Successful implementation of an IPSec network using digital certificates for
authentication requires advance planning before beginning configuration of
individual routers. In task 1, define the IPSec security policy based on the
overall company security policy. Some planning steps follow.
Step 1 and
Step 2 are covered in detail in this module. The other steps shown in Figure
and listed below are presented for review purposes. These steps are the same
for site-to-site VPN configurations using either pre-shared keys or digital
certificates.
Step 1 Plan for CA support – Determine the CA server
details. This includes variables such as the type of CA server to be used, the
IP address, and the CA administrator contact information.

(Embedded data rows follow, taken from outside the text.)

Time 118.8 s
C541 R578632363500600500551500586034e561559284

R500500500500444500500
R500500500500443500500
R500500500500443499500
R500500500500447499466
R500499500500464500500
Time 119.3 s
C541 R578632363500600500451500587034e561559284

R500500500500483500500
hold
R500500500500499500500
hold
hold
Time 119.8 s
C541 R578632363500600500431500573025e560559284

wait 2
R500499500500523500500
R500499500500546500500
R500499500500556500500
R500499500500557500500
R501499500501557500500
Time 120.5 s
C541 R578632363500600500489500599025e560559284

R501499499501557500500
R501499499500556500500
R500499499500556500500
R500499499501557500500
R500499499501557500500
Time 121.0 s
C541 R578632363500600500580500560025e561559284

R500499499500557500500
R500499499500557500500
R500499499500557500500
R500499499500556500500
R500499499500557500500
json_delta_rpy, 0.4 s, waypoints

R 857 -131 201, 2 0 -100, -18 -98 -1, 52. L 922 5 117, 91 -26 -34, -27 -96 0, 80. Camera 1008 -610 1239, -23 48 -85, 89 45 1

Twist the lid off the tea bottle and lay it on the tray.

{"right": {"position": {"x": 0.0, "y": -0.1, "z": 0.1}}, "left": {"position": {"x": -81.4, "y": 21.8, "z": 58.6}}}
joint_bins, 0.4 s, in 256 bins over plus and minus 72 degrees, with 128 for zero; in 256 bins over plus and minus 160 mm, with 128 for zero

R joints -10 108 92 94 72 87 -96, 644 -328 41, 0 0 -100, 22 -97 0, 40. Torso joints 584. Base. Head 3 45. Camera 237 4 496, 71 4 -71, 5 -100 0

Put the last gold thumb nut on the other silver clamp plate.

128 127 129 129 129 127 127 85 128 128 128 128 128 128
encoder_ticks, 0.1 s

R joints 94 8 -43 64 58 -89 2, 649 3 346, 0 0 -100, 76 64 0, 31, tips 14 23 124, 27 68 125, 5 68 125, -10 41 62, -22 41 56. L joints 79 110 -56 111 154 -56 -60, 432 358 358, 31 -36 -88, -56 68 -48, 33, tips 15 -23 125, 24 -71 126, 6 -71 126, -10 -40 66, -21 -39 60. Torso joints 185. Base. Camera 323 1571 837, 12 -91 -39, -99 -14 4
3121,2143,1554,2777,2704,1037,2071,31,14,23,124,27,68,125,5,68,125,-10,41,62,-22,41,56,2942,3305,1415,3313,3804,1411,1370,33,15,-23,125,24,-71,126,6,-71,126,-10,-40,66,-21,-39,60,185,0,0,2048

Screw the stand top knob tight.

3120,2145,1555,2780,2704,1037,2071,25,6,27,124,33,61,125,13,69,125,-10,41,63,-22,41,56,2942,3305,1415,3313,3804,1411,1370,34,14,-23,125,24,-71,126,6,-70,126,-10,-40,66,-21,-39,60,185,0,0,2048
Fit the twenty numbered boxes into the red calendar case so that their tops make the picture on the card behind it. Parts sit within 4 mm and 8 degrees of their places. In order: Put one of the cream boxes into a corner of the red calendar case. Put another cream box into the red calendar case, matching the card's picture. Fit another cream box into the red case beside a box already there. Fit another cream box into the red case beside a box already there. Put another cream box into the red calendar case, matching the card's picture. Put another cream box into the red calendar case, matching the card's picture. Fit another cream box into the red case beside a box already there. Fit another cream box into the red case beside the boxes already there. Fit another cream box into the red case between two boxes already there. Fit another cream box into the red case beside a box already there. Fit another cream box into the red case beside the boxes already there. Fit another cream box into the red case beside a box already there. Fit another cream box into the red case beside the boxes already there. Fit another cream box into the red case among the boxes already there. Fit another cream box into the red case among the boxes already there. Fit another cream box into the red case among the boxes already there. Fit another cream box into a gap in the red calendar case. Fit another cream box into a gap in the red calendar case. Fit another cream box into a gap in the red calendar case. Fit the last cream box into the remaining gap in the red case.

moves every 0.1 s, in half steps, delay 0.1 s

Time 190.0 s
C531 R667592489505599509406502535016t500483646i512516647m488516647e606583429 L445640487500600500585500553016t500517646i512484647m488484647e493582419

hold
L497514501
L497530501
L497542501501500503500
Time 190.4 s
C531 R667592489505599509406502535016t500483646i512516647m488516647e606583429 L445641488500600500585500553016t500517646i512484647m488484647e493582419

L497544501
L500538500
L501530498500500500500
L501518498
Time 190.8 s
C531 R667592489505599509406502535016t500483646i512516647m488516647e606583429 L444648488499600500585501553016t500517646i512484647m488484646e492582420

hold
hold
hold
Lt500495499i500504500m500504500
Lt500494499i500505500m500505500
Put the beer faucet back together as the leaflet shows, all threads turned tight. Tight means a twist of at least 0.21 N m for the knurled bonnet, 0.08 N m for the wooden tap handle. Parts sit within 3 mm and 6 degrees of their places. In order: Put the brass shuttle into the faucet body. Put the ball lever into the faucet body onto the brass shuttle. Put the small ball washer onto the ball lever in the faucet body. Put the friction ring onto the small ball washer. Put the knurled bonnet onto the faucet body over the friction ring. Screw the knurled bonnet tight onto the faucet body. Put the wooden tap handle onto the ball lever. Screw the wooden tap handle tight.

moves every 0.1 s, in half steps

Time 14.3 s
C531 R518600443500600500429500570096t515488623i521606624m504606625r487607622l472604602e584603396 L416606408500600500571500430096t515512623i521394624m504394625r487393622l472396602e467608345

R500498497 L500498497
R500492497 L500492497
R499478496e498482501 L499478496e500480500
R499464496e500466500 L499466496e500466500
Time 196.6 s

Step 2 Determine the ISAKMP (IKE phase one) policy –
Determine the IKE policies between IPSec peers based on the number and location
of the peers.
Step 3 Determine the IPSec (IKE phase
two) policy – Identify IPSec peer details such as IP addresses and IPSec
modes. Then configure crypto maps to gather all IPSec policy details
together.
Step 4 Check the current configuration
– Use the show run, show crypto isakmp
policy, and show crypto map commands, as well as
the many other show commands that are covered later in this
module.
Step 5 Ensure the network works without
encryption – Ensure that testing basic connectivity has been achieved
between IPSec peers using the desired IP services before configuring IPSec. The
ping command can be used to check basic
connectivity.
Step 6 Ensure that access lists are
compatible with IPSec – Ensure that perimeter routers and the IPSec peer
router interfaces permit IPSec traffic. Use the show
access-lists command to view the existing ACLs.